Abstract

Red color development toward harvest may conceal superficial blemishes such as sunburn browning in apple peel. Masking of sunburn may result in the underestimation of sunburn incidence in full red and blushed cultivars and may result in inaccurate assessments of sunburn susceptibility of various cultivars. However, anthocyanin accumulation may potentially also increase sunburn by decreasing the albedo and thereby increasing the fruit surface temperature (FST). Conversely, it has been proposed that anthocyanins may protect peel against photothermal stress. We assessed the effect of anthocyanin accumulation on the visible sunburn incidence in two trials. In the first trial, hue angle, blush coverage, sunburn incidence, and sunburn severity were assessed on fully exposed apples of the green cultivars, Granny Smith and Golden Delicious, as well as the blushed cultivars, Royal Gala, Fuji, Braeburn, and Cripps' Pink, and the full red cultivar Topred, a month before harvest and again at harvest. Increases in sunburn toward harvest were greater in green than in red and blushed cultivars. Accumulation of anthocyanins seemed to decrease the conspicuousness of sunburn browning, which is a superficial form of sunburn while sunburn necrosis, which manifests as sunken black spots, was not masked by anthocyanins. In the second trial, ‘Granny Smith’, ‘Fuji’, and ‘Cripps’ Pink’ apples with moderate sunburn browning, sunburn necrosis, or no sunburn were tagged 1 month before the expected harvest date. Sunburn browning was apparent and significantly increased in severity in ‘Granny Smith’ while the severity of visible sunburn browning symptoms decreased in ‘Fuji’. Sunburn severity increased at the same level in the control and sunburn browning ‘Cripps’ Pink’ fruit. Measurement of maximal photochemical efficiency of the originally undamaged apples and the sunburn browning treatment indicated comparable damage levels in the peel of the sunburn browning treatment in all three cultivars.

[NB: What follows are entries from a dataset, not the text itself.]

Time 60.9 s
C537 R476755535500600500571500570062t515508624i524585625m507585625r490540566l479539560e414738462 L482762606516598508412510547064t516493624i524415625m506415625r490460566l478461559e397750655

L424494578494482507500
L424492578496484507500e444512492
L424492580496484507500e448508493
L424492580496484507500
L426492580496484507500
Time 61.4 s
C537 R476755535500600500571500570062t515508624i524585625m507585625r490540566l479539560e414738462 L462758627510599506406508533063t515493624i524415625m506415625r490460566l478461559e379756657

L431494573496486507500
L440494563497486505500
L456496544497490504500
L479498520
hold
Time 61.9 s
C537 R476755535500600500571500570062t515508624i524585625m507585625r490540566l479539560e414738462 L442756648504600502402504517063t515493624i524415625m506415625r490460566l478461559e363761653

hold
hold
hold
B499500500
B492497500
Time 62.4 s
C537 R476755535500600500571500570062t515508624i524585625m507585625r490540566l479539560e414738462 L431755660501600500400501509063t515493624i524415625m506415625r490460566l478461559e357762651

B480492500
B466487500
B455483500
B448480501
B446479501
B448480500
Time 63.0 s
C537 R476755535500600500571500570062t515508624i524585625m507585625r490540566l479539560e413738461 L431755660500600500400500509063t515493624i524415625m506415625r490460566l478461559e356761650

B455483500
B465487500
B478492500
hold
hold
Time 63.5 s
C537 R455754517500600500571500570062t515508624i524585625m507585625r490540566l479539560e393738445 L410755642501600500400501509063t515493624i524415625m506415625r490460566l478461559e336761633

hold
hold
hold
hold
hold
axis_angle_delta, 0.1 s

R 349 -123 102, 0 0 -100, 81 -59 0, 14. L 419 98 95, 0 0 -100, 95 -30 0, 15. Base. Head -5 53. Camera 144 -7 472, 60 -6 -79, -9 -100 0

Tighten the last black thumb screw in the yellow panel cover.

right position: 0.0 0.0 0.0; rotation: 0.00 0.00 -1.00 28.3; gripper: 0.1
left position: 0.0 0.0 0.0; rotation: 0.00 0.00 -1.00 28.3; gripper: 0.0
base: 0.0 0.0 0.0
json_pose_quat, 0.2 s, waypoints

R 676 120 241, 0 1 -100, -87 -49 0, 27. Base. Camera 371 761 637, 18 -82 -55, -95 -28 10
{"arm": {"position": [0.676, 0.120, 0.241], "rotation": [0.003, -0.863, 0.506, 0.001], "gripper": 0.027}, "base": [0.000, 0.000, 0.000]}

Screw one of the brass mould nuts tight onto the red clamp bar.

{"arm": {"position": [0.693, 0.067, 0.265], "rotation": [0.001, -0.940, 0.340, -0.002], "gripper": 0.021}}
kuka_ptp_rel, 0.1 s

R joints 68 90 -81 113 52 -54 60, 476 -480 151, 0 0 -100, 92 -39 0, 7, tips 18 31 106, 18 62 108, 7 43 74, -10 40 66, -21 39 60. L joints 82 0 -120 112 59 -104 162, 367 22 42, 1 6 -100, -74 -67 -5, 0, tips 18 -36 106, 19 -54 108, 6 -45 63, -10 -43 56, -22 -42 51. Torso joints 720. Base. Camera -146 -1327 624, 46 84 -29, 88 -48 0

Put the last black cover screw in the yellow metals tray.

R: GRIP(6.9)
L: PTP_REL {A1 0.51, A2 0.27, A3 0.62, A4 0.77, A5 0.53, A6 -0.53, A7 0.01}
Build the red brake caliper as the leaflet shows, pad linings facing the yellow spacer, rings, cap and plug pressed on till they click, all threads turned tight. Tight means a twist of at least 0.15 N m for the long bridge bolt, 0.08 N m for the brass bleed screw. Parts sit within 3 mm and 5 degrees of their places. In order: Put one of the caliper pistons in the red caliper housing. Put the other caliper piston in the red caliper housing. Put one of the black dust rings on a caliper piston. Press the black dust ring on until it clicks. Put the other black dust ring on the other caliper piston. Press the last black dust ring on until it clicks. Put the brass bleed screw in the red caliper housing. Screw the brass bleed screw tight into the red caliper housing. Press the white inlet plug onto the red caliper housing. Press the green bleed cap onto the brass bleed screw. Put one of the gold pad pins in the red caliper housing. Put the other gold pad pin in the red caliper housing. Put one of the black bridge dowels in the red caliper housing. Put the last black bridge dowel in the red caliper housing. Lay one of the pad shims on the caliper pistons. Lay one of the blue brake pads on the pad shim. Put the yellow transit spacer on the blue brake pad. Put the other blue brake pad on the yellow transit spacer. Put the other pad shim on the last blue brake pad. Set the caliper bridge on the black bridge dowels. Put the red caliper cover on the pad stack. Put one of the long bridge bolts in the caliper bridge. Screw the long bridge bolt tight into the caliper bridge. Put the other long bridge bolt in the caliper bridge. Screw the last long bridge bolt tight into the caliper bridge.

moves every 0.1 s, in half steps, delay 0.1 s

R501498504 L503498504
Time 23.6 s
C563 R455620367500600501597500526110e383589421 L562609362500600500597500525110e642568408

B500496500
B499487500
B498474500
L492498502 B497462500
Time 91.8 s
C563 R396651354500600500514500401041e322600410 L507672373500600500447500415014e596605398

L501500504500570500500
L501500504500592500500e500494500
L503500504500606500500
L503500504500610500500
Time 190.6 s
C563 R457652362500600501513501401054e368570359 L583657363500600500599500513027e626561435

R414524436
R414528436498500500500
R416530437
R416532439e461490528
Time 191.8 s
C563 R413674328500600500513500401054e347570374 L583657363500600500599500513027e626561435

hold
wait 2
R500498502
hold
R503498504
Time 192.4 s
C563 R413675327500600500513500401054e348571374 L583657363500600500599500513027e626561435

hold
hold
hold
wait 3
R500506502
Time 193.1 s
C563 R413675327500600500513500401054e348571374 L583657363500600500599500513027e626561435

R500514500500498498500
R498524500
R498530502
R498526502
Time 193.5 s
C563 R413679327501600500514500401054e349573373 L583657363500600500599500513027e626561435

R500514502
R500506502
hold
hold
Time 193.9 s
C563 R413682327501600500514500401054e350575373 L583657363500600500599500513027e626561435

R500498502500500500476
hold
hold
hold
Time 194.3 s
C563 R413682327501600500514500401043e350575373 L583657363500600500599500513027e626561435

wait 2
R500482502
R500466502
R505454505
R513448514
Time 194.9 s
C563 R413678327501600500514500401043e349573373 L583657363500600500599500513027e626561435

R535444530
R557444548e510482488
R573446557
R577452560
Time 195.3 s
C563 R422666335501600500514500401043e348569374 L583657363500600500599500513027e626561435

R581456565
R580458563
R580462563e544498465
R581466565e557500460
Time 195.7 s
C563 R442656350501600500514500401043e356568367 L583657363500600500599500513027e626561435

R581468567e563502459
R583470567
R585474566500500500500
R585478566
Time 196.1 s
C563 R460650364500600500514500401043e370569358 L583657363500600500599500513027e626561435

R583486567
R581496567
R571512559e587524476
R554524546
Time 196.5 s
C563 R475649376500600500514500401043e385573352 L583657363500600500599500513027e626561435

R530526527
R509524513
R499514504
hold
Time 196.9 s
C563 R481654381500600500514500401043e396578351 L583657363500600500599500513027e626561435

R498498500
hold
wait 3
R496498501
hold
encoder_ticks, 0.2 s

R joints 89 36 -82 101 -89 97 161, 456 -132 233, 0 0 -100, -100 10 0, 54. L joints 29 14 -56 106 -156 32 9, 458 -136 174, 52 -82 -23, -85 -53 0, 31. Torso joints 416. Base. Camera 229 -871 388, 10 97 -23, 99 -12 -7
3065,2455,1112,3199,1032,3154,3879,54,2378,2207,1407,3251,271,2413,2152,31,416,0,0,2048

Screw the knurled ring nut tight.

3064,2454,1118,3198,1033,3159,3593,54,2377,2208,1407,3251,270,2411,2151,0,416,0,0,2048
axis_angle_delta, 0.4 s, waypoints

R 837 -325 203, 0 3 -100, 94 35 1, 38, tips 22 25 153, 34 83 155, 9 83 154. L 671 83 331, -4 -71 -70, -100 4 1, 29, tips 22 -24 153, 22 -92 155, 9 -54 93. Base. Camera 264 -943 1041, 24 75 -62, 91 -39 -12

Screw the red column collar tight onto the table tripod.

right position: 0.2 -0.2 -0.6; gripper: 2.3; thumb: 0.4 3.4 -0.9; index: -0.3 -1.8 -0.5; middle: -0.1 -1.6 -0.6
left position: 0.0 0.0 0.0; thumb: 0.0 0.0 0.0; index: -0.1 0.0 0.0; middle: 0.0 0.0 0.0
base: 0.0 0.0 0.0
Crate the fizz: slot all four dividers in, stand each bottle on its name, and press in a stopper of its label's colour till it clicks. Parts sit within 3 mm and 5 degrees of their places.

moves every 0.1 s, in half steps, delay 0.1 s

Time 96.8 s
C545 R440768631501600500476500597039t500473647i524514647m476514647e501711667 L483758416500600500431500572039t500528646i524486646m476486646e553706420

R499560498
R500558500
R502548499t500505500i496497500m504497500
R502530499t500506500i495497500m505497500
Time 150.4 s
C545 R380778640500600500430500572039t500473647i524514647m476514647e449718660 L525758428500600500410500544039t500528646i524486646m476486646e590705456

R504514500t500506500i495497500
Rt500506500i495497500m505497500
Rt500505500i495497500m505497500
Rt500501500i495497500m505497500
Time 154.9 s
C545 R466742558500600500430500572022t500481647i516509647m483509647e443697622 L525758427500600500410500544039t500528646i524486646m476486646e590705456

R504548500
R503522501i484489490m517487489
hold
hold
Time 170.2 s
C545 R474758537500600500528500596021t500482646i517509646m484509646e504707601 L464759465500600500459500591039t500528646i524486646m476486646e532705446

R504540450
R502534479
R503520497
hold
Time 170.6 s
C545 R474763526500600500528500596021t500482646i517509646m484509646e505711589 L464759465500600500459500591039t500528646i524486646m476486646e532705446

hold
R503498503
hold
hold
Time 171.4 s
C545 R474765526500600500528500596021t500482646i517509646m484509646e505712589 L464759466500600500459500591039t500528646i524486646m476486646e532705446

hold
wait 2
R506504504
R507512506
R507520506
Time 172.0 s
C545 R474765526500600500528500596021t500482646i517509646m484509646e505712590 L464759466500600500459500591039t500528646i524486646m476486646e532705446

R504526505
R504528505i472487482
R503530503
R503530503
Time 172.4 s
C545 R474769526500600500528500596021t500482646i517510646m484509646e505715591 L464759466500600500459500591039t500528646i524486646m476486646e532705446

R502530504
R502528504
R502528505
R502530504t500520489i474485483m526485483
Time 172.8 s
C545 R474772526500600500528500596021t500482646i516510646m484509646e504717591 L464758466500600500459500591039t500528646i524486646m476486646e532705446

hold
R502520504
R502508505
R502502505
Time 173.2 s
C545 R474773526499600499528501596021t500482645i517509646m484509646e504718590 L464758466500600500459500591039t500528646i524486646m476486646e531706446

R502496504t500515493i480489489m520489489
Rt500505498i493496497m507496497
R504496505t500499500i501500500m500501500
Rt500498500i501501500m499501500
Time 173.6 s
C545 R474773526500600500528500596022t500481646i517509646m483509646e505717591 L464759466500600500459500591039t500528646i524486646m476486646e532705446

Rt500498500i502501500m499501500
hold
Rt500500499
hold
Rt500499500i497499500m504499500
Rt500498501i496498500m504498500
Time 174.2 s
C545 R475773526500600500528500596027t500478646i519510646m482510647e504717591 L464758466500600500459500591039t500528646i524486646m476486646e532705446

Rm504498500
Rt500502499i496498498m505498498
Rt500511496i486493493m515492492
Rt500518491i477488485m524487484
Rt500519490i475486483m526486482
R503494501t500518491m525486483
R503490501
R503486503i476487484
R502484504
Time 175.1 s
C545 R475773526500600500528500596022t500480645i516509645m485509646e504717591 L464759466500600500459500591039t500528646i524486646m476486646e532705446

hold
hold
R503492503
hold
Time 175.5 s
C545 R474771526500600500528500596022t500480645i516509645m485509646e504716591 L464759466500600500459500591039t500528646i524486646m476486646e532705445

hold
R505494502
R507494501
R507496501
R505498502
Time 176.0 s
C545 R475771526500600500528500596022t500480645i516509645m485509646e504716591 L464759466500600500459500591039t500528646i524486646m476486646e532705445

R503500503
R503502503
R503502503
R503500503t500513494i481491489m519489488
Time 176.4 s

No masking of sunburn necrosis occurred. Our data thus provide clear evidence that anthocyanin accumulation masks sunburn browning in blushed and red cultivars, but does not seem to increase the susceptibility or protect these cultivars from sunburn damage. The incidence of sunburn browning is likely to be underestimated in red and blushed cultivars, with compounding effects on comparative studies of sunburn susceptibility between cultivars and sunburn physiology.